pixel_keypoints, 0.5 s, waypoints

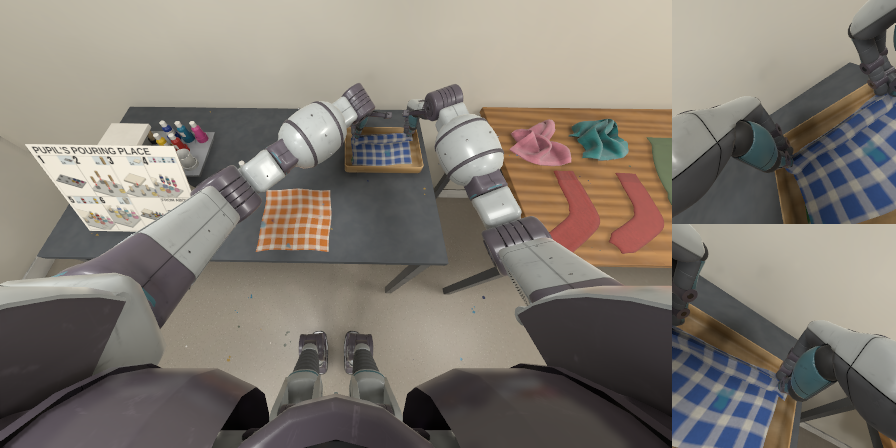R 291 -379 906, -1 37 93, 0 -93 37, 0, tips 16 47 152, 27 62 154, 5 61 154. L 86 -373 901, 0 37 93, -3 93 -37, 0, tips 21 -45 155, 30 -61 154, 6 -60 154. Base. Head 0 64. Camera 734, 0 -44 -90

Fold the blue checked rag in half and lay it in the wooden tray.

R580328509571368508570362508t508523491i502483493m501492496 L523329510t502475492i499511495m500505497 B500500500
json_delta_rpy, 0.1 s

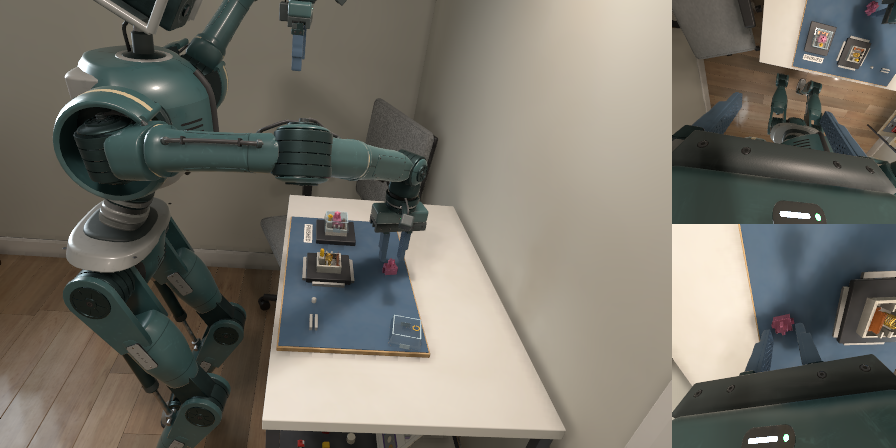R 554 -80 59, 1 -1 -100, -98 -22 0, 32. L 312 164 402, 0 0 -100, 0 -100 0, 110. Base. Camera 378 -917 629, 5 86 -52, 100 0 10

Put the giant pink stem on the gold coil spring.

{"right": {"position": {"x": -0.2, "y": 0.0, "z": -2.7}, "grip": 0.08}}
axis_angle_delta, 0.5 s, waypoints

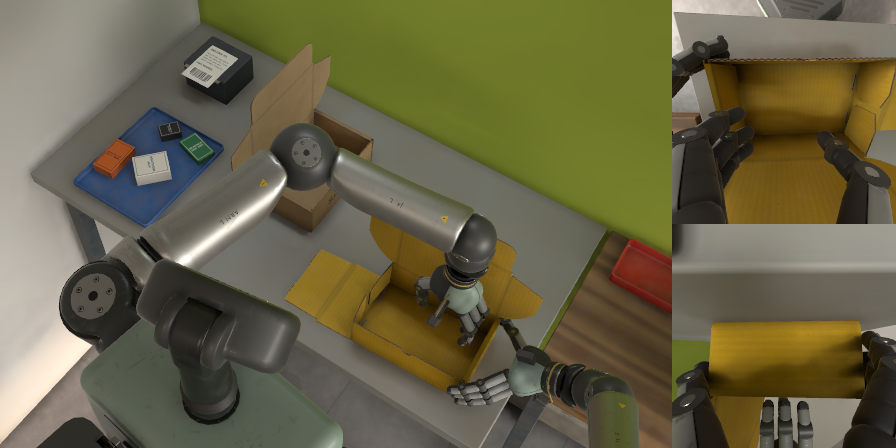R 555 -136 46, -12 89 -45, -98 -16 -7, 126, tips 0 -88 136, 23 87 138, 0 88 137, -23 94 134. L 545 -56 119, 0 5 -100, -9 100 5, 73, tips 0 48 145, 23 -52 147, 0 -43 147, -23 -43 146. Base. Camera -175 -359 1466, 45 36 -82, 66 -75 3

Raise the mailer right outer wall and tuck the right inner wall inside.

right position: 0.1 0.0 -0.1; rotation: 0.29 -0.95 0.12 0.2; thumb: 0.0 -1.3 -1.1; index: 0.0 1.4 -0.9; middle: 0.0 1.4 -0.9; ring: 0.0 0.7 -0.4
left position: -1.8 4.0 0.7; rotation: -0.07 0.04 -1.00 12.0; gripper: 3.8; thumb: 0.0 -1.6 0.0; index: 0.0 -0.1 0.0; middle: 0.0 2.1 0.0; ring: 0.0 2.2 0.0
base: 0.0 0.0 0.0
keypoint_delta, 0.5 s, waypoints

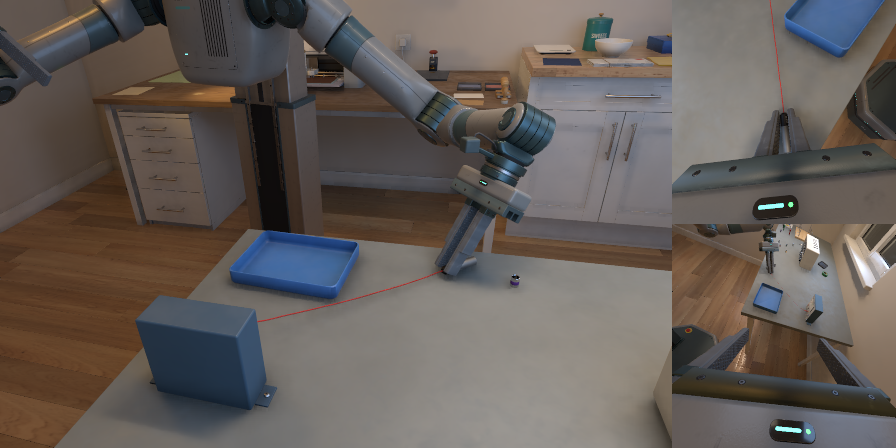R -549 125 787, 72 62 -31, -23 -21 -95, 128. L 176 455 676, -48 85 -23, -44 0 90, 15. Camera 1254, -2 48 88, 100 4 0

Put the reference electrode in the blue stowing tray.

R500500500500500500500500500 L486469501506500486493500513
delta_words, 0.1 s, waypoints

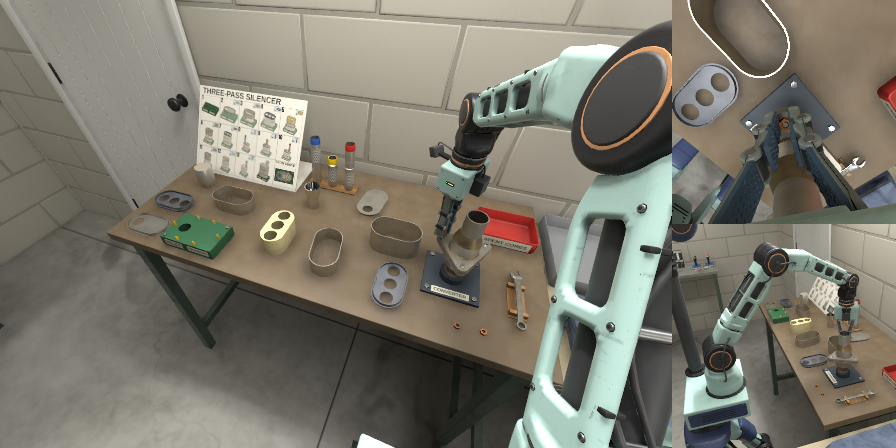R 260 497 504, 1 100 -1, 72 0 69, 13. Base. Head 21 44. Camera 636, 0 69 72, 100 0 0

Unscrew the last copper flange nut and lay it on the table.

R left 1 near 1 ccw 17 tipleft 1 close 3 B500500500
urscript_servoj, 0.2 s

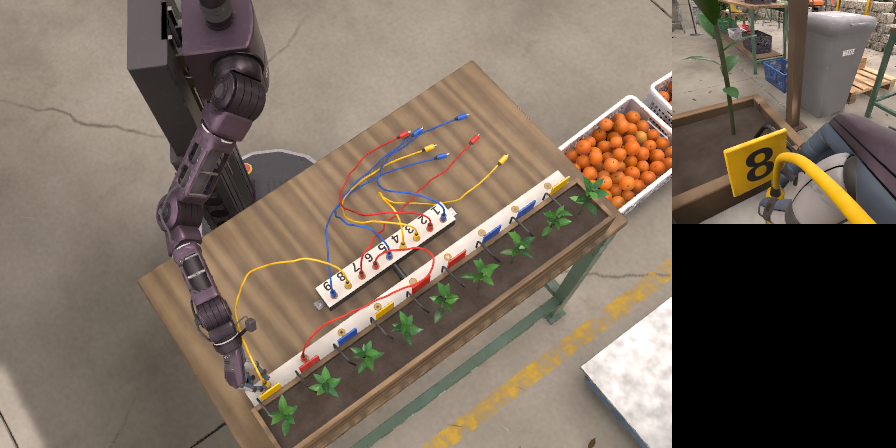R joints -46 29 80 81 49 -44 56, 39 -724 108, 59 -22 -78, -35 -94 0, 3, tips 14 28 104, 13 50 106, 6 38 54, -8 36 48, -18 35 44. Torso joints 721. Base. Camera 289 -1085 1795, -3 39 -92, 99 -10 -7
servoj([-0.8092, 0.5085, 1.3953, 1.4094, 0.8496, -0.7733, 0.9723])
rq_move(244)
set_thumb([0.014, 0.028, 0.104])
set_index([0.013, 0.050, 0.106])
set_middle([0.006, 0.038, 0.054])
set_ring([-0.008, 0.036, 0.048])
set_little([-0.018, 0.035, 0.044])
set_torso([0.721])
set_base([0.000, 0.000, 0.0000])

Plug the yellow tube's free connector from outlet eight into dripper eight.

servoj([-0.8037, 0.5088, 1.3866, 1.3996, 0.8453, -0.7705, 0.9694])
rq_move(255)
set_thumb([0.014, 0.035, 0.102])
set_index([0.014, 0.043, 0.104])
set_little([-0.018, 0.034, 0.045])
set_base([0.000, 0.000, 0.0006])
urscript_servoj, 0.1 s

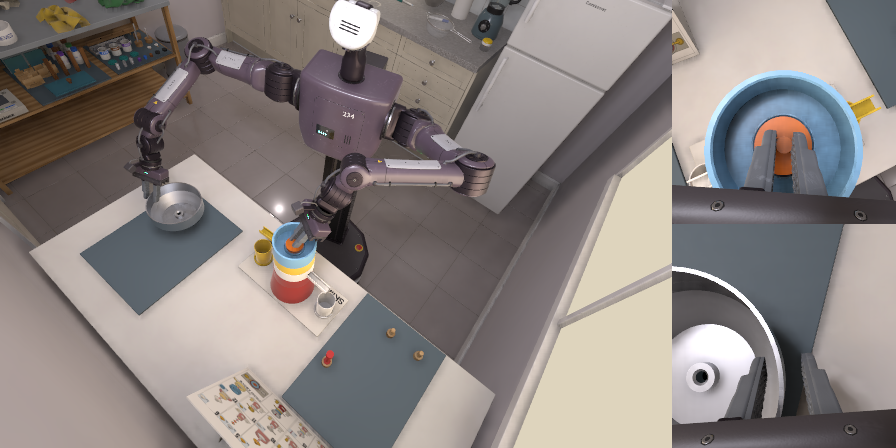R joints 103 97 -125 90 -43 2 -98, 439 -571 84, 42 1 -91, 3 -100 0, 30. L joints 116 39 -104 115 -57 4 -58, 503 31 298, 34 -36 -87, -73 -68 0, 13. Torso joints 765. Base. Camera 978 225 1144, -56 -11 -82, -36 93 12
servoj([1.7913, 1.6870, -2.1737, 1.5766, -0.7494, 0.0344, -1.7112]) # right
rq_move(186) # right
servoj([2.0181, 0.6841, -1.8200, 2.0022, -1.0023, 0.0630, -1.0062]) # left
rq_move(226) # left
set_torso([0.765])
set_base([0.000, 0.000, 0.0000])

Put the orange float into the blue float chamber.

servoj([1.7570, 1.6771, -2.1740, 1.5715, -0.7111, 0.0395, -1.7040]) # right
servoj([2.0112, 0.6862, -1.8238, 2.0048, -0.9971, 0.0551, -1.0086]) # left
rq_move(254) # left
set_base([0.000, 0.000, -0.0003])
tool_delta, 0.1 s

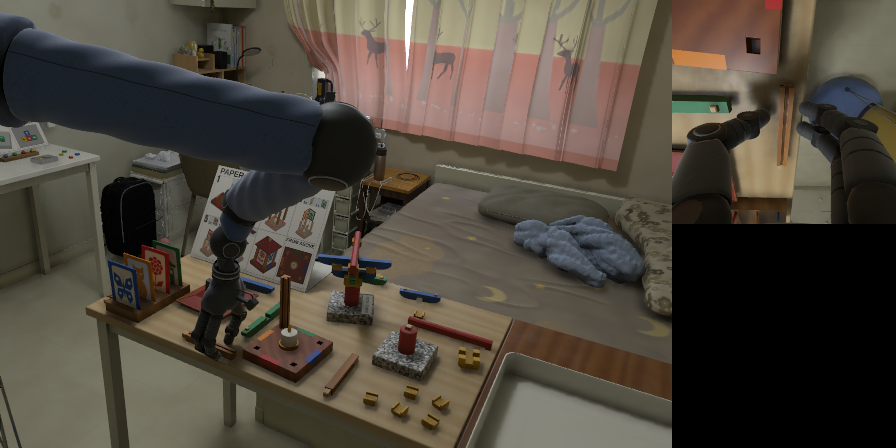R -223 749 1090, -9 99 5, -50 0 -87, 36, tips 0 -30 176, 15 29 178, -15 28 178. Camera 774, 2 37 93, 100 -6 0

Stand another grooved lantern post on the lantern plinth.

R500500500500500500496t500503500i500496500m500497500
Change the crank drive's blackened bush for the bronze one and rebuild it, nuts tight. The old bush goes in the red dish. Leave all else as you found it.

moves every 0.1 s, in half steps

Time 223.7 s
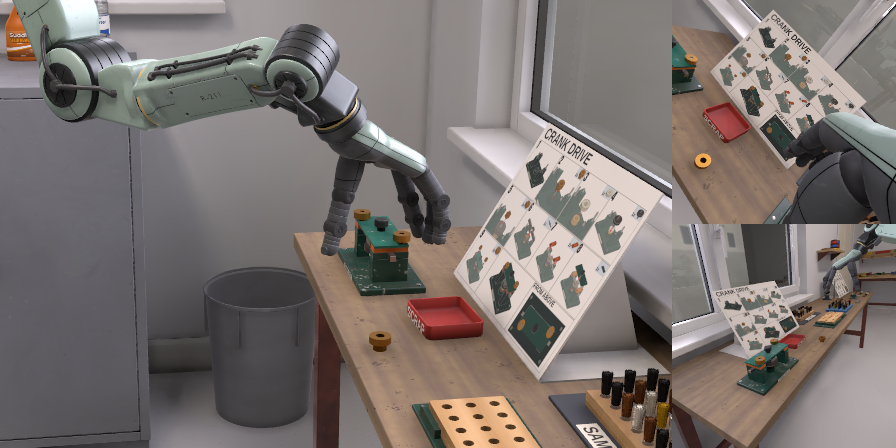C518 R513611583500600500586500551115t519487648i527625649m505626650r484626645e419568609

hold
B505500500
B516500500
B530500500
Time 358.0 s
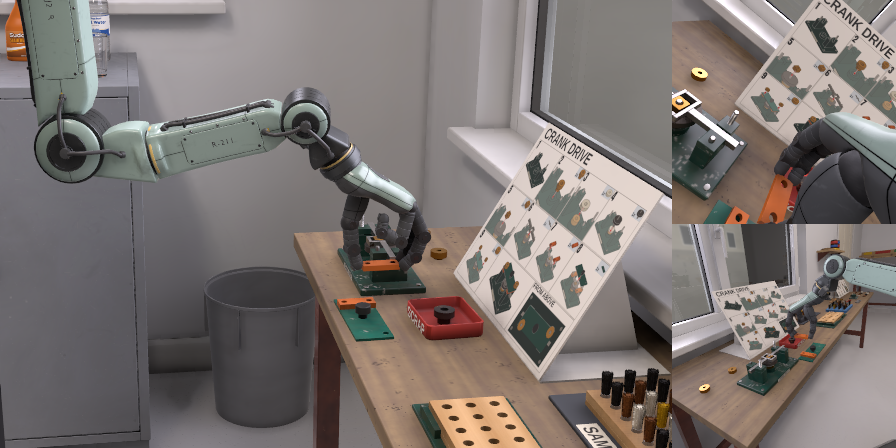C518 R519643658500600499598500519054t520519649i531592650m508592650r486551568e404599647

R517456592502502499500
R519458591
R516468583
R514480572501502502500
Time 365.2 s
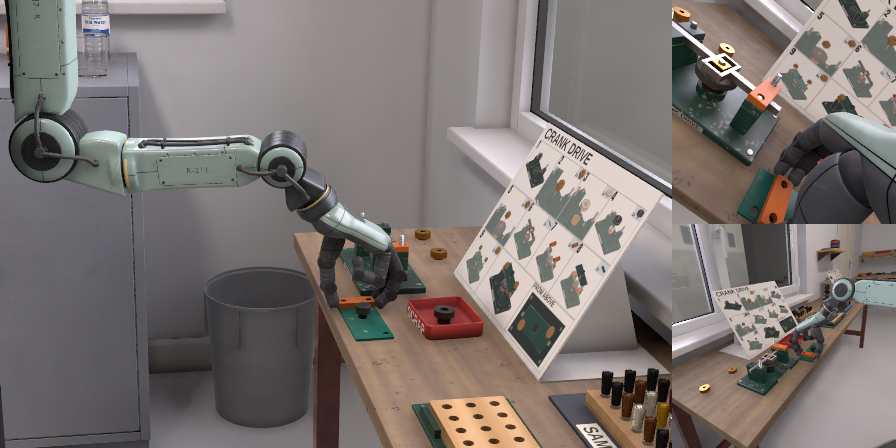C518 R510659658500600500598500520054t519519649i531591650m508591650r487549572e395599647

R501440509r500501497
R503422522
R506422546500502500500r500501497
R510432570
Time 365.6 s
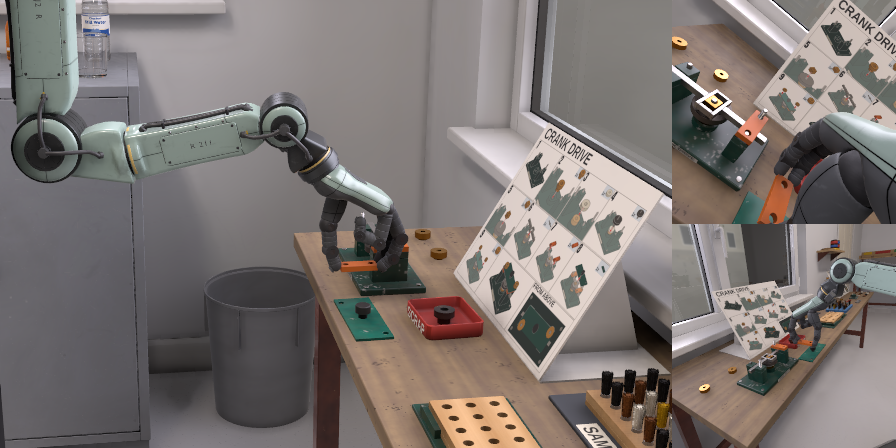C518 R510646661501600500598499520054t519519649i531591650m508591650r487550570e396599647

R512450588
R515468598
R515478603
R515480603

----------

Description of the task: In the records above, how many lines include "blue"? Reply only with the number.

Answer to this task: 3